Dr. Peter H. Diamandis — Intelligent Self-directed Evolution

https://www.youtube.com/watch?v=1H68gX_uCj4

jerf · on March 16, 2015

Further insights I got from machine learning:

1. There is a mathematically determinable maximum rate of learning. In the real world, this often comes up at small scales, and once you start learning to see the world through a machine learning lens you can see people routinely making enormous leaps off of data that not only doesn't support the leap, it literally is mathematically incapable of supporting it. As the amount of data scales up this starts mattering less, and the dominant factor becomes the fact that as humans, we actually aren't all that great at pulling learned truth from large amounts of data, though some of this is also that the universe is pretty darned noisy and if we were "good" at it, we'd learn an awful lot of untrue stuff. (If that sounds like a description of the current reality... no, I mean orders of magnitude moreso than today's real science problems.)

2. The maximum rate of learning is heavily dependent on two things: The ability of the agent to control input into the environment, and the latency of the feedback. First, it has been well established in both theory (machine learning mathematics) and fact (various psychology experiments with cats in very strange visual environments) that active learning is radically faster than passive learning. Passively sitting in a room and listening to someone attempt to present facts is perhaps not the worst approach to teaching, but it's definitely radically suboptimal.

Second, latency is huge. Trying to learn from a latent signal is intrinsically harder than a less latent one, and it has absolutely nothing to do with willpower or moral fiber... it is intrinsically, mathematically, irreducibly more difficult. The maximum speed of learning continues to increase all the way down into the sub-second response times.

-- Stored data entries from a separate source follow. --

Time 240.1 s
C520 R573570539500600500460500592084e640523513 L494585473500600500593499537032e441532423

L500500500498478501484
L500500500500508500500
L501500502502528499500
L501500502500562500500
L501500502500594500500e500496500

The amount of learning that can even in theory be done under the "listen to a lecture, two days later get quizzed on it, receive marked-up quizzes back a week later" model is shockingly low compared to what is theoretically on the table. If I were in the educational startup field, my near-number-one priority would be speed of feedback. I would literally be happy to hear from one of my programmers that the yes/no feedback on the arithmetic drilling went from .5 to .4 seconds. (If you can get your hands on it, try Big Brain Academy or any of its brethren that have the arithmetic drilling in it, and imagine just how much faster you could have learned basic arithmetic with this incredibly responsive tool around when you were a kid. Reminds me, my oldest is getting near where I ought to be pulling that back out....) Between what's on the table with lower latency and integrated spaced repetition, there ought to be almost unbelievable gains on the table for anyone who can put this all together into the right package. (The aforementioned "Big Brain Academy" line of games being the closest I've seen. Latency for putatively "educational" games is often just awful.)

On that note, if you are in the educational startup space, it behooves you to take a machine learning course. Whether or not you are able to apply the code techniques themselves, the insights about learning itself will more than pay back your time. And, frankly, I'm virtually desperate to see someone get this right soon.

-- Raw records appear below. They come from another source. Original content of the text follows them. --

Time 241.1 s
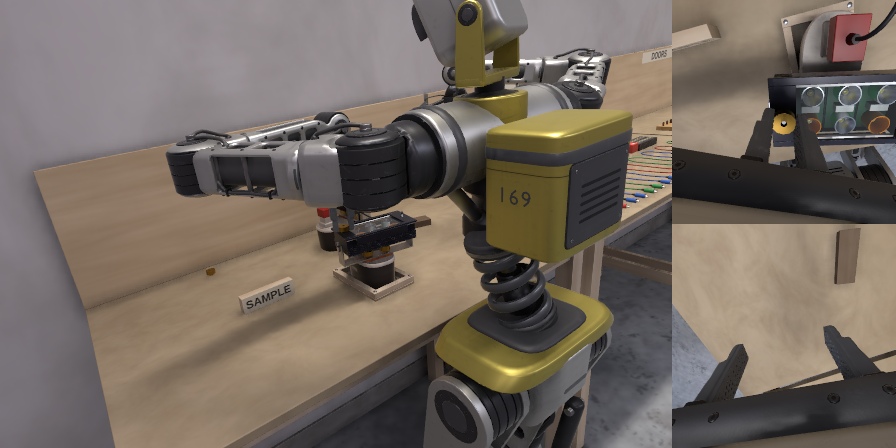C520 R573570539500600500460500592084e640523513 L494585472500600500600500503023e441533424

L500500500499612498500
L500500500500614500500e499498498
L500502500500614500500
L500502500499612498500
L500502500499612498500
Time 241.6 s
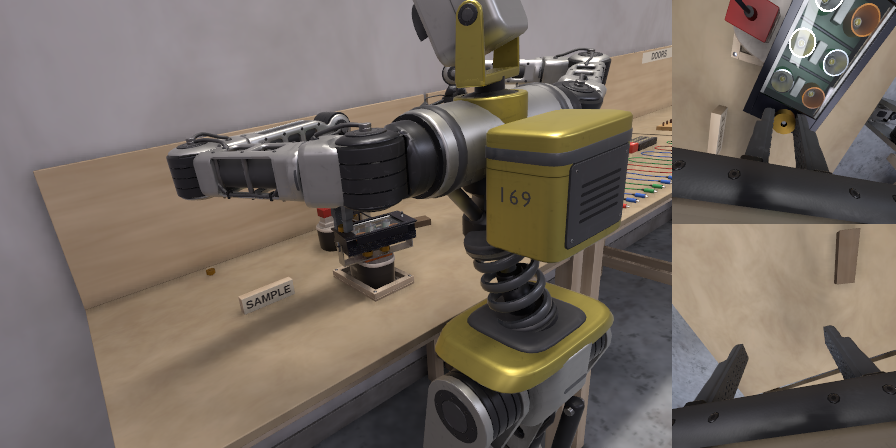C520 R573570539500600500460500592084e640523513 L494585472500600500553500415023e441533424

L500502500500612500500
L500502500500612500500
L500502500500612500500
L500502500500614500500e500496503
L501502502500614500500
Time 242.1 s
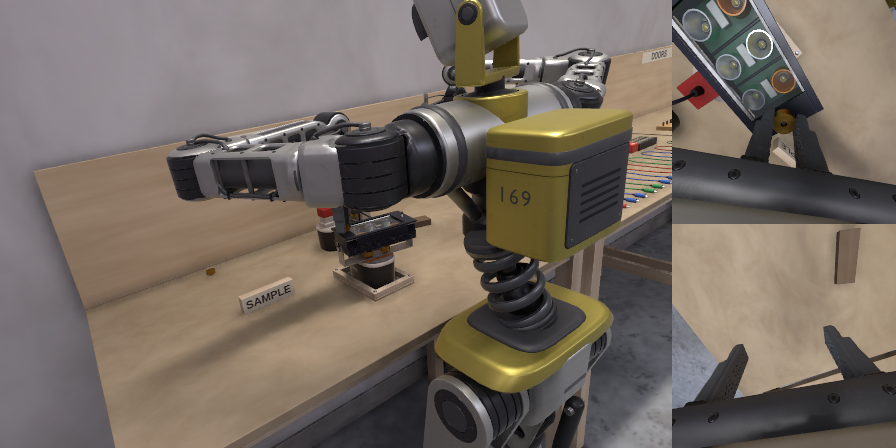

(On a sidenote, I'm open to people's suggestions about such programs that do take latency into account for elementary school age children. Most real-world programs seem to go in exactly the wrong direction and assume that the children are not discriminating, so who cares anyhow, let's not spend money on quality software, and the result is slow, slow, slow... agonizing. My feeling is that if we learn from Big Brain Academy and keep things moving along, the mere act of learning itself can feel good enough to keep most users engaged just fine, and that if you make learning boring, no amount of graphical frippery, loud noises, or encouraging-sounding recorded sound clips of people saying "very good" can make up for it.)